The scope and size of the region’s layoffs remains obscure, as data is sparse, Bellisario said.

But to Scroggy, the breadth of the carnage is apparent. “Every single company I’ve been at in the last five years did massive layoffs,” she said. “It looks like no matter where I was, I would’ve gotten laid off.”

Many newly unemployed workers face competition for jobs unlike anything they’ve experienced. “It’s just a very different market than I’ve ever been doing a job search in before,” Donti said. “My whole career has been in a bull market. Going into a more risk-averse market changes a lot of things.”

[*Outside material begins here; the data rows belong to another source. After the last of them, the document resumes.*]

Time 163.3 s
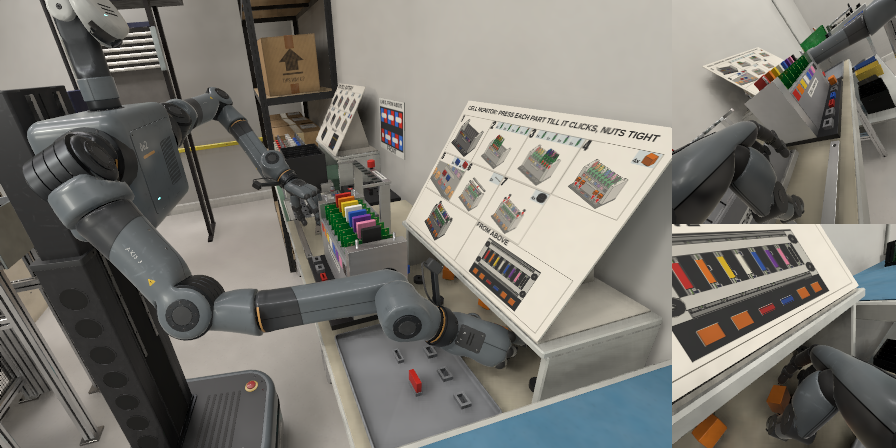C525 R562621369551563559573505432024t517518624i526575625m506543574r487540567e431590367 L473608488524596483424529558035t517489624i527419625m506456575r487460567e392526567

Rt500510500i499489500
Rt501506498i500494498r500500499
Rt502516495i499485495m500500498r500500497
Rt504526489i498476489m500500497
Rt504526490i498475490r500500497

Donti took the week before Thanksgiving to spend with family and friends, then embarked on his job search. “We’re not done with the layoffs in the industry — you can’t take too much time before jumping back into the market,” he said.

Scroggy found full-time contract work but spends time every day seeking a permanent position. “It’s noticeably competitive, she said.

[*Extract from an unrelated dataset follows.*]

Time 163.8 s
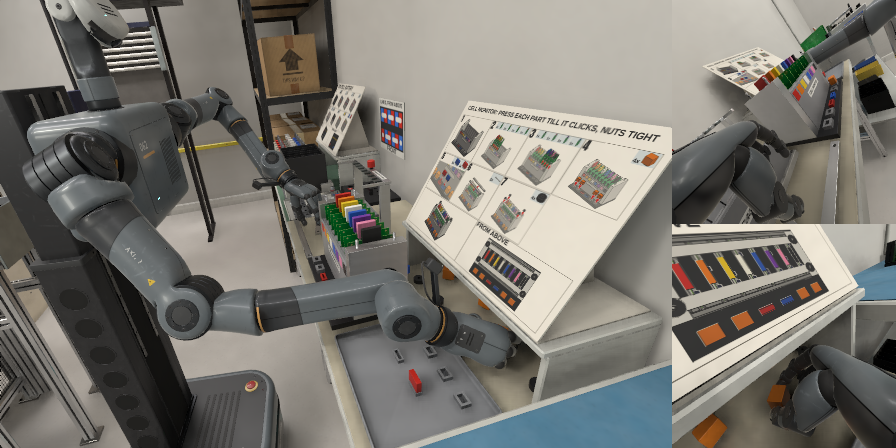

A former boss pointed her toward a job at Microsoft and “an hour later I saw there were over 200 applicants,” she said. Many companies use automated platforms for applications and it feels like those applications go “into a black hole,” she said. “You don’t know if a human even looked at your resumé that you spent three hours updating to show that you’re a really good fit for that role.”

Laid-off workers are now competing for jobs against friends and co-workers who are also newly unemployed. The ongoing job cuts in the tech industry add a dose of uncertainty to employment searches, Lynch said, and raise a question not relevant in better times: “Will this job even be here when I get to the final round of interviews?”

Lynch said he finds himself feeling shame over losing his job, even though he knows there’s no reason for it amid an epidemic of layoffs, adding to the stress of job hunting and his family’s loss of income. “I’m trying to get a job as quickly as possible,” he said. “I’m working really hard to follow up with people. There is an ocean of opportunities out there and I’m trying to follow up with all of them.”

Scroggy, whose husband has a government job, is working on weekends so she can look after their young children during the week as they’ve had to jettison child care. They’ve scrapped most of their streaming services. “We cut down a lot of things,” Scroggy said.

The tech sector’s layoff epidemic, Bellisario said, is a “correction” in the face of economic headwinds after explosive growth and a two-year hiring surge. “We’re not falling off a cliff here,” Bellisario said. “What’s happening now is very different from the dot-com bust (and) the financial crisis. The numbers we’re talking about here are not large enough yet to really make big dents in other parts of the economy.”

That’s likely to change if a recession materializes, Bellisario added.

Still, to Cal State East Bay historian Nolan Higdon, the layoffs reflect the lack of job security that is becoming the norm in Silicon Valley. Companies facing slowing revenue growth and a possible recession look to cut labor costs first, he said.

“Everything comes down to the bottom line,” he says.